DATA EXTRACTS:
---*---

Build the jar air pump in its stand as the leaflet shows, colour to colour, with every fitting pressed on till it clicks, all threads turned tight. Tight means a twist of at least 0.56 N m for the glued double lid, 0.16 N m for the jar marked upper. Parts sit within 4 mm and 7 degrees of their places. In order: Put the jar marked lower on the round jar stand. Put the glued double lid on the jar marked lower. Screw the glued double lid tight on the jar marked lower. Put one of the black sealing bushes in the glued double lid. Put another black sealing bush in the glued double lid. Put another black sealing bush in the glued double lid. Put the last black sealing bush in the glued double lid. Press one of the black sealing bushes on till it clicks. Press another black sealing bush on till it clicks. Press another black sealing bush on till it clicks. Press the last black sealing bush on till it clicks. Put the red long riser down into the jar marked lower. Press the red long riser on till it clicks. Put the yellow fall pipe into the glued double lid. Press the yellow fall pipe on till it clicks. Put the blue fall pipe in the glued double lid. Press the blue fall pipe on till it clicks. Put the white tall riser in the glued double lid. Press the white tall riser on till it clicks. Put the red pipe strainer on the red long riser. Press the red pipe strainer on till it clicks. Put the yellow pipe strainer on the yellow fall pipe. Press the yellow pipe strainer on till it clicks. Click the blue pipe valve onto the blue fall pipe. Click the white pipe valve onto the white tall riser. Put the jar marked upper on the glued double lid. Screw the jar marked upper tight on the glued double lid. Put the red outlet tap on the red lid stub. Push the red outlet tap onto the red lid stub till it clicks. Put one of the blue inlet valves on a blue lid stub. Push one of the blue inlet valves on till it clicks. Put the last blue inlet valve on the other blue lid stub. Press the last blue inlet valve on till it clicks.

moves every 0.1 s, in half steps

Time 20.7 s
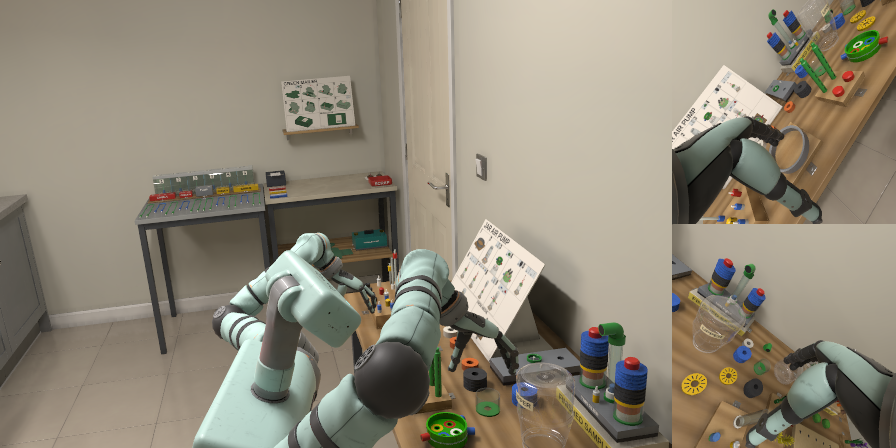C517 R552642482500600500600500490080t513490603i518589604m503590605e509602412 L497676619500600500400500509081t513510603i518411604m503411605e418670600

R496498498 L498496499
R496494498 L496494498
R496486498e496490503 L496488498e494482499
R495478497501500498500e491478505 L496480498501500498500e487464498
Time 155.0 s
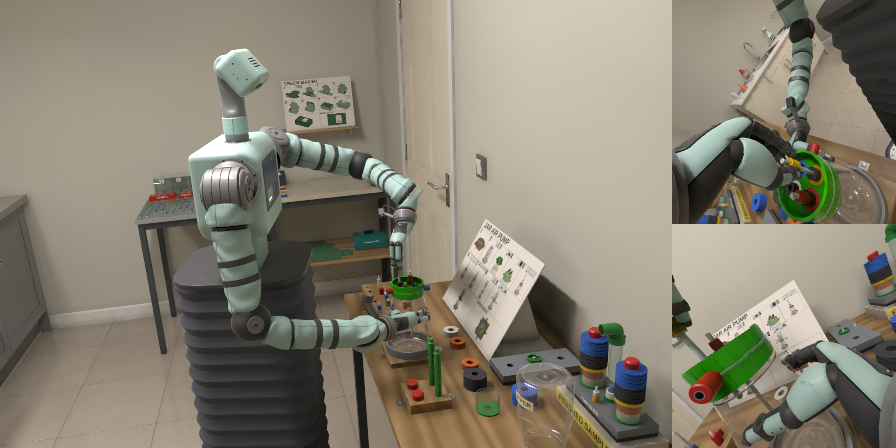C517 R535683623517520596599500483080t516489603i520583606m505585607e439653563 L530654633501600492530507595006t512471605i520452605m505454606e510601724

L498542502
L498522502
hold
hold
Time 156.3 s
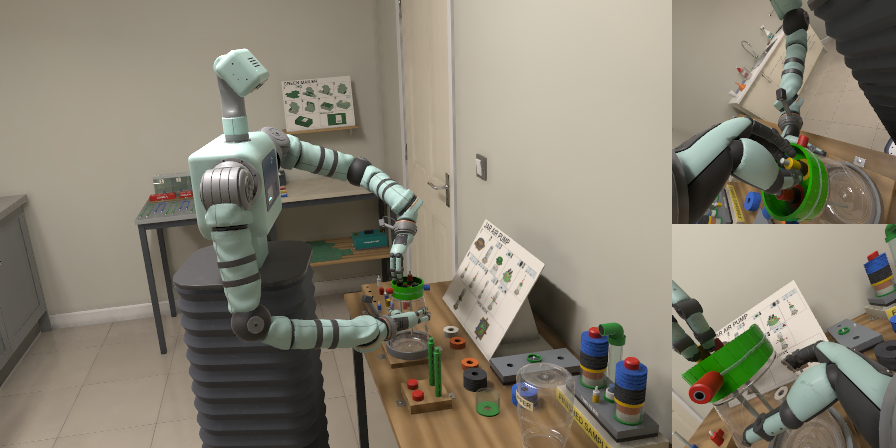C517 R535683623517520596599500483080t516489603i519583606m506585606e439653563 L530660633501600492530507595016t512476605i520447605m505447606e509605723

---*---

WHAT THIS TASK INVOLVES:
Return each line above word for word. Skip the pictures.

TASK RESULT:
Build the jar air pump in its stand as the leaflet shows, colour to colour, with every fitting pressed on till it clicks, all threads turned tight. Tight means a twist of at least 0.56 N m for the glued double lid, 0.16 N m for the jar marked upper. Parts sit within 4 mm and 7 degrees of their places. In order: Put the jar marked lower on the round jar stand. Put the glued double lid on the jar marked lower. Screw the glued double lid tight on the jar marked lower. Put one of the black sealing bushes in the glued double lid. Put another black sealing bush in the glued double lid. Put another black sealing bush in the glued double lid. Put the last black sealing bush in the glued double lid. Press one of the black sealing bushes on till it clicks. Press another black sealing bush on till it clicks. Press another black sealing bush on till it clicks. Press the last black sealing bush on till it clicks. Put the red long riser down into the jar marked lower. Press the red long riser on till it clicks. Put the yellow fall pipe into the glued double lid. Press the yellow fall pipe on till it clicks. Put the blue fall pipe in the glued double lid. Press the blue fall pipe on till it clicks. Put the white tall riser in the glued double lid. Press the white tall riser on till it clicks. Put the red pipe strainer on the red long riser. Press the red pipe strainer on till it clicks. Put the yellow pipe strainer on the yellow fall pipe. Press the yellow pipe strainer on till it clicks. Click the blue pipe valve onto the blue fall pipe. Click the white pipe valve onto the white tall riser. Put the jar marked upper on the glued double lid. Screw the jar marked upper tight on the glued double lid. Put the red outlet tap on the red lid stub. Push the red outlet tap onto the red lid stub till it clicks. Put one of the blue inlet valves on a blue lid stub. Push one of the blue inlet valves on till it clicks. Put the last blue inlet valve on the other blue lid stub. Press the last blue inlet valve on till it clicks.

moves every 0.1 s, in half steps

Time 20.7 s
C517 R552642482500600500600500490080t513490603i518589604m503590605e509602412 L497676619500600500400500509081t513510603i518411604m503411605e418670600

R496498498 L498496499
R496494498 L496494498
R496486498e496490503 L496488498e494482499
R495478497501500498500e491478505 L496480498501500498500e487464498
Time 155.0 s
C517 R535683623517520596599500483080t516489603i520583606m505585607e439653563 L530654633501600492530507595006t512471605i520452605m505454606e510601724

L498542502
L498522502
hold
hold
Time 156.3 s
C517 R535683623517520596599500483080t516489603i519583606m506585606e439653563 L530660633501600492530507595016t512476605i520447605m505447606e509605723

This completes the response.